Welsh writer and comedian

Leila Navabi is a Welsh comedian and writer. She has participated in several comedy projects with the BBC, as well as performed two shows at the Edinburgh Festival Fringe in 2023 and 2025, respectively.

== Career ==
As a teenager, Navabi left Cardiff following her experience of being outed by an ex, and moved to London to both watch and perform stand-up comedy. In 2022, Navabi then released a half-hour BBC documentary, titled Funny, Gay & Welsh, regarding such experiences of growing up, coming out, and being a queer performer in Cardiff.

In 2019, Navabi joined the Comedy audio team at BBC Studios Productions as a producer. Later, in 2021, Navabi co-hosted a science-based television series for children alongside comedian Ken Cheng. The same year, Navabi co-wrote the BBC comedy Vandullz with writer Sion Edwards

In 2023, Navabi made her sold-out debut at Fringe with Composition. The Guardian gave it three out of five stars, while The Skinny gave it four. Stylist called it one of the best women-led shows at the festival.

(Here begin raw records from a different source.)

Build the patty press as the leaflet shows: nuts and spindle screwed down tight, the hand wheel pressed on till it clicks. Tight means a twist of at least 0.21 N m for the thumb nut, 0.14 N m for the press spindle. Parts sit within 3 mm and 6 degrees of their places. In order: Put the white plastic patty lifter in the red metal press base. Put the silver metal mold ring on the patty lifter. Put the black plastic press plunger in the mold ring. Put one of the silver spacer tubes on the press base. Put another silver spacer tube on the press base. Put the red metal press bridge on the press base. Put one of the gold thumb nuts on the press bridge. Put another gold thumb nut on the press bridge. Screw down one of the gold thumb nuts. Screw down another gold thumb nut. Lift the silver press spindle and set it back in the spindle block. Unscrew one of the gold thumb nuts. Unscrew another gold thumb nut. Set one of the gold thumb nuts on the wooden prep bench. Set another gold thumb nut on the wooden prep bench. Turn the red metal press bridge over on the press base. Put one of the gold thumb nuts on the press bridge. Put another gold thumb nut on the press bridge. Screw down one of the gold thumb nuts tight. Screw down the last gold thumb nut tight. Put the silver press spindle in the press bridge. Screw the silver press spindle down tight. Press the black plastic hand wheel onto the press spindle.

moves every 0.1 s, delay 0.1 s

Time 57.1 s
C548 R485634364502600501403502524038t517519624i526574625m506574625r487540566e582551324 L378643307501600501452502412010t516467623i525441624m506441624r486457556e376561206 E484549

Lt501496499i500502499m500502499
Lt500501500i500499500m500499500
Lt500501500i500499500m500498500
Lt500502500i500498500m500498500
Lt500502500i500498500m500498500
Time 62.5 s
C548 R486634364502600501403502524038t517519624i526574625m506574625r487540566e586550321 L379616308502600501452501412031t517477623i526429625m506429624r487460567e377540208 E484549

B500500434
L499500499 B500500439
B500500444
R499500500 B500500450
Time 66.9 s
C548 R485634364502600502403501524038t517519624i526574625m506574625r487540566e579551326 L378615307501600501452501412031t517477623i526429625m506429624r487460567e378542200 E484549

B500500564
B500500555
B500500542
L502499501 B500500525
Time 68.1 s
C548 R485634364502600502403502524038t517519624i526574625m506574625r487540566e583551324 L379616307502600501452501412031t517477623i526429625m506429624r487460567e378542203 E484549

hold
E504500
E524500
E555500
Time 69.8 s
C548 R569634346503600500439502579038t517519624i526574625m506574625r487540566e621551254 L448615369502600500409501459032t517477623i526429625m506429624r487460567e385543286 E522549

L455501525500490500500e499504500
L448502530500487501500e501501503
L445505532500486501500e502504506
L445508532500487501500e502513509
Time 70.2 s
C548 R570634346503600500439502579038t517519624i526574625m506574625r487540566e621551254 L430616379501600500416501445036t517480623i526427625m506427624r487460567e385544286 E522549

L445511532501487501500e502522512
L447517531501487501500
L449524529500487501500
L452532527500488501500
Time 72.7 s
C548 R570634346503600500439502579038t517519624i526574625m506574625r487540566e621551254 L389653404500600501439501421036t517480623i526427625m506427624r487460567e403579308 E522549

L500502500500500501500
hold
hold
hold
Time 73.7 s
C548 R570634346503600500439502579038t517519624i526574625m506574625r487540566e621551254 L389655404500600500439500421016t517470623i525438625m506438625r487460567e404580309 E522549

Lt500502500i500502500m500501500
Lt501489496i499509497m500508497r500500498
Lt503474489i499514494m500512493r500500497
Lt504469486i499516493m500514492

In 2025, Navabi returned to Fringe with her show, Relay, which was written and performed by herself, directed by Elan Isaac, and produced by TEAM Collective Cymru. At Fringe, it was supported by the Sherman Theatre and Pleasance Theatre. The show was "a musical about starting a family with your best friend's sperm" and was inspired by Navabi's misdiagnosis of infertility a few years beforehand.
The Guardian called it one of the "10 Best Shows to catch" at the Edinburgh Fringe for 2025.

== Controversies ==
In 2020, following Rishi Sunak's commissioning of a new fifty pence design, Navabi drew criticism for her comments on Radio Wales' The Leak by stating that Sunak looked like "Prince Charles in brownface" and was not representative of her as a brown person. She then stated, generally, that Sunak did not represent anyone other than those with immense wealth.